Will the good times for stocks stay rolling? Likely, yes, in the face of some daunting obstacles.
A year ago, this column predicted that stocks probably would continue their winning ways in 2025. Up to now, that upbeat prognosis has held true, with equities powering past a Washington-induced April chill. The U.S. is completing the third year of a bull run, with the S&P 500 climbing almost 90%. (FactSet Research dates the start of the bull market at Oct. 12, 2022.)
Of course, no one knows whether some X factor will appear to halt positive market momentum and shove investments into a hole. Recall last April, when President Donald Trump first announced his planned tariffs—and investors freaked out.
The heartening news is that stocks recovered their equilibrium from that presidential pronouncement and then some. This has been the story of 2025, and with luck stocks will keep up their welcome performance. Factors benefiting stocks include a relatively low inflation rate, a decent (if not roaring) economy and artificial intelligence’s popularity.
The S&P 500 this year is up 14.5% through Thursday, having shaken off the April panic, as the tariffs thus far appear not to have harmed growth, or if so, just marginally. A poll of registered investment advisors (RIAs) this summer found cautious optimism, with almost two-thirds of respondents expecting the S&P to rise 6% to 9% over the ensuing 12 months. The poll, by advisory firm Security Benefit (with data from Greenwald Research), found scant RIA expectations for a near-term recession.
“We’re in the middle innings of the bull market,” says Joseph Quinlan, head of CIO market strategy for Merrill and Bank of America, in an interview. He points to strong stock buybacks and high-income consumer spending as propellants for the equities surge. Indeed, stockholders have spent over $1 trillion on share repurchases over the past 12 months through September, per Morningstar, and consumer spending is healthy, although more so for wealthier Americans, a BofA study found.
Certainly, some have worried about whether inflation will rise meaningfully, especially as the tariffs take hold. The Federal Reserve has an annual 2% target for inflation, but that has proven elusive. Thus far, the Consumer Price Index has stayed just below 3% annually (the next CPI release, covering September, is on Oct. 15, if the shutdown doesn’t thwart it). A survey by the New York Federal Reserve Bank showed that households believe inflation will tick up slightly above 3% over the next year, hardly a baleful scenario.

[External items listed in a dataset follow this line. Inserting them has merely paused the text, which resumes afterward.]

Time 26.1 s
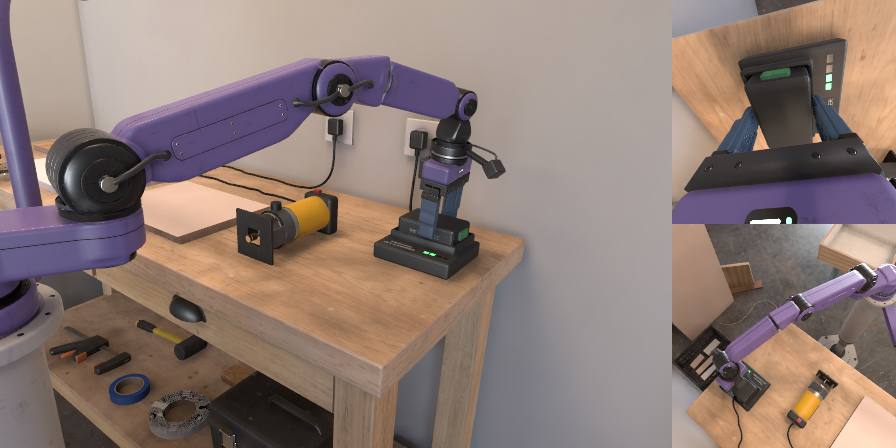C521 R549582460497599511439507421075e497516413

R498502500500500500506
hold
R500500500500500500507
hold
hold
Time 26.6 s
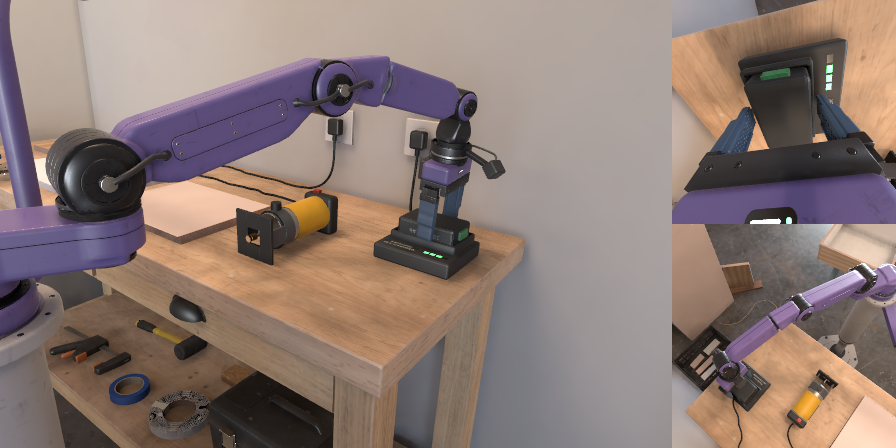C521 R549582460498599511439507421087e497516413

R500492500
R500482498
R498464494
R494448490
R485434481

Up ahead, macroeconomic conditions appear favorable, on balance. Macro, after all, typically drives the market. The Fed believes that gross domestic product will maintain a steady, modestly improving pace going forward, clocking a median annual increase of 1.6% this year, 1.8% in 2026 and 1.9% in 2027.

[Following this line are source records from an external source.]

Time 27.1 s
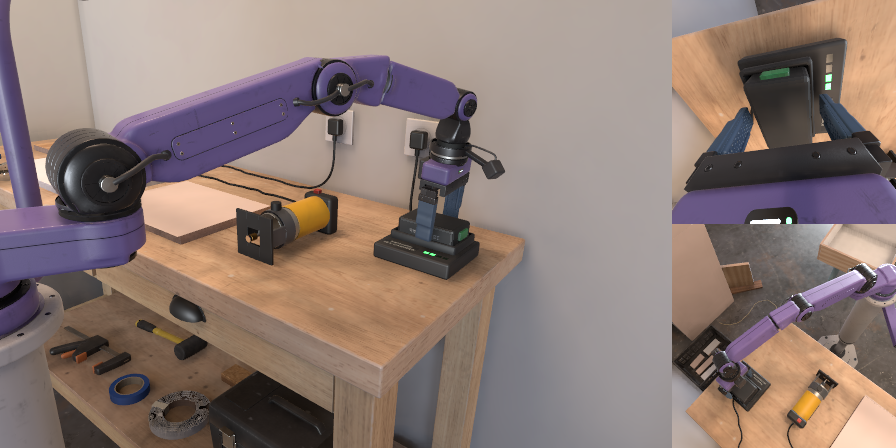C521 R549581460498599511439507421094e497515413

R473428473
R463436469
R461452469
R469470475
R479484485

You’d think that the U.S. government shutdown would kneecap stocks. But as Sam Stovall, CFRA’s chief investment strategist, points out in a research note, the market has tended to “drift higher” in previous Washington closures. The thinking apparently is that no lasting damage will occur and the stoppage will be temporary.
To date, the market has largely shrugged off the shutdown: The S&P climbed 0.58% on Wednesday and Thursday closed down 0.34%. Overall, since the shutdown started, the index has inched up 0.62%.
One big reason for optimism about the market: Lower interest rates soon are a strong possibility. Recently released minutes of the Federal Reserve’s policymaking board in mid-September indicated that the Fed is tilted toward two more cuts this year, one-quarter percentage point each. In that same meeting, the central bank moved to slice its benchmark rate by a quarter-point, to a 4.0% to 4.25% range, its first reduction of 2025.
The most-discussed catalyst behind much of the market growth lately is artificial intelligence. The widespread fascination with AI’s promise has been stoked by a massive buildout of data centers. Meta Platforms and Oracle are among the tech giants pouring vast sums into this arena. The gargantuan capital spending has doubled GDP this year, by some estimates. Meta’s stock is up 25% in 2025 and Oracle’s 79%.
A large question looms about whether all these outlays will pay off, and skeptics declare that the enthusiasm is reminiscent of the 1990s dot-com boom, which ended badly. Profits from AI are hard to find, as of yet. Still, the craze over the dot-com industry was not wrong, just early. Since that bust, a third of a century ago, the Web has gone on to dominate the world’s culture and commerce.
Long-term investors should take heed. In the meantime, stocks should remain rewarding for investors. Nobody knows for how long, but the immediate future looks pretty good.